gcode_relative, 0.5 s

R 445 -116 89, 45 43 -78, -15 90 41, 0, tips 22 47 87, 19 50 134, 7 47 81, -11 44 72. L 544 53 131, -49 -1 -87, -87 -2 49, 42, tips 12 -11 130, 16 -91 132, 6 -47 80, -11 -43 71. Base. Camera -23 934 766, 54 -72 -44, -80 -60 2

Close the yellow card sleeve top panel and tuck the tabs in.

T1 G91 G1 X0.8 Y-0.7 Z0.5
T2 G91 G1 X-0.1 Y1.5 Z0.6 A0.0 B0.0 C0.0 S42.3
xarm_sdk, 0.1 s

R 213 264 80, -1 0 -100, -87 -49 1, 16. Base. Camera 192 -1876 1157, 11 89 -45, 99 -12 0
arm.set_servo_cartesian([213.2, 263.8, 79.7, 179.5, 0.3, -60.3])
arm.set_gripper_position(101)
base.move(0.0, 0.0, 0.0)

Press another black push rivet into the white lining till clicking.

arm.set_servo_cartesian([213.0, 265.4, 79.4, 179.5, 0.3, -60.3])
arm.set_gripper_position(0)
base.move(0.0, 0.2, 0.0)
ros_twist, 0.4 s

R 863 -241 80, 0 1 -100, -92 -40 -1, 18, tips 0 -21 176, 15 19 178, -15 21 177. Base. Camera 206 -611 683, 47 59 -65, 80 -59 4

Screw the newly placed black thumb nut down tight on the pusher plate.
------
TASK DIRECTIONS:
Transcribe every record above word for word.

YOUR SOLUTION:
gcode_relative, 0.5 s

R 445 -116 89, 45 43 -78, -15 90 41, 0, tips 22 47 87, 19 50 134, 7 47 81, -11 44 72. L 544 53 131, -49 -1 -87, -87 -2 49, 42, tips 12 -11 130, 16 -91 132, 6 -47 80, -11 -43 71. Base. Camera -23 934 766, 54 -72 -44, -80 -60 2

Close the yellow card sleeve top panel and tuck the tabs in.

T1 G91 G1 X0.8 Y-0.7 Z0.5
T2 G91 G1 X-0.1 Y1.5 Z0.6 A0.0 B0.0 C0.0 S42.3
xarm_sdk, 0.1 s

R 213 264 80, -1 0 -100, -87 -49 1, 16. Base. Camera 192 -1876 1157, 11 89 -45, 99 -12 0
arm.set_servo_cartesian([213.2, 263.8, 79.7, 179.5, 0.3, -60.3])
arm.set_gripper_position(101)
base.move(0.0, 0.0, 0.0)

Press another black push rivet into the white lining till clicking.

arm.set_servo_cartesian([213.0, 265.4, 79.4, 179.5, 0.3, -60.3])
arm.set_gripper_position(0)
base.move(0.0, 0.2, 0.0)
ros_twist, 0.4 s

R 863 -241 80, 0 1 -100, -92 -40 -1, 18, tips 0 -21 176, 15 19 178, -15 21 177. Base. Camera 206 -611 683, 47 59 -65, 80 -59 4

Screw the newly placed black thumb nut down tight on the pusher plate.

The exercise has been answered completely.